3. Number of experts used to establish the ground truth for the test set and the qualifications of those experts (e.g. radiologist with 10 years of experience)
Not applicable. No human test set requiring expert ground truth establishment was used.
4. Adjudication method (e.g. 2+1, 3+1, none) for the test set
Not applicable. No human test set requiring adjudication was used.
5. If a multi reader multi case (MRMC) comparative effectiveness study was done, If so, what was the effect size of how much human readers improve with AI vs without AI assistance
No. An MRMC comparative effectiveness study was not performed. The device is a digital stethoscope, not an AI diagnostic algorithm for image or signal interpretation by human readers.
6. If a standalone (i.e. algorithm only without human-in-the-loop performance) was done
Yes, in a way. The performance tests for the device itself (e.g., frequency response, heart rate estimation accuracy, signal transmission) can be considered "standalone" evaluations of the device's technical capabilities, without direct human intervention in the performance measurement. However, it's not a standalone AI algorithm performance evaluation in the typical sense.
7. The type of ground truth used (expert consensus, pathology, outcomes data, etc)

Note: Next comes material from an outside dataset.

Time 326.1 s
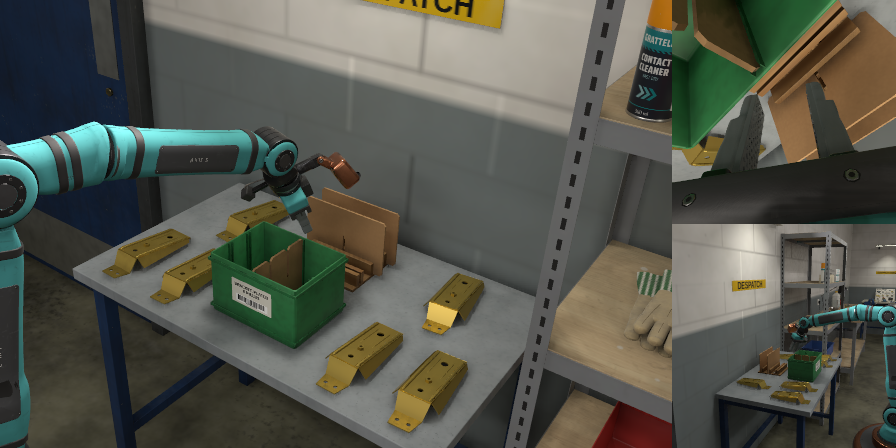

For the non-clinical performance evaluations:
- Heart rate estimation: Ground truth was established by comparison to a "510(k) cleared pulse oximeter."
- Frequency response: Ground truth was established by comparison against a "reference 510(k) cleared stethoscope."
- Other tests relied on engineering specifications and compliance with established standards (e.g., for safety, EMC, biocompatibility).
8. The sample size for the training set
Not applicable. This device is a digital stethoscope, not an AI algorithm that requires a training set for machine learning.
9. How the ground truth for the training set was established
Not applicable. This device is a digital stethoscope, not an AI algorithm that requires a training set.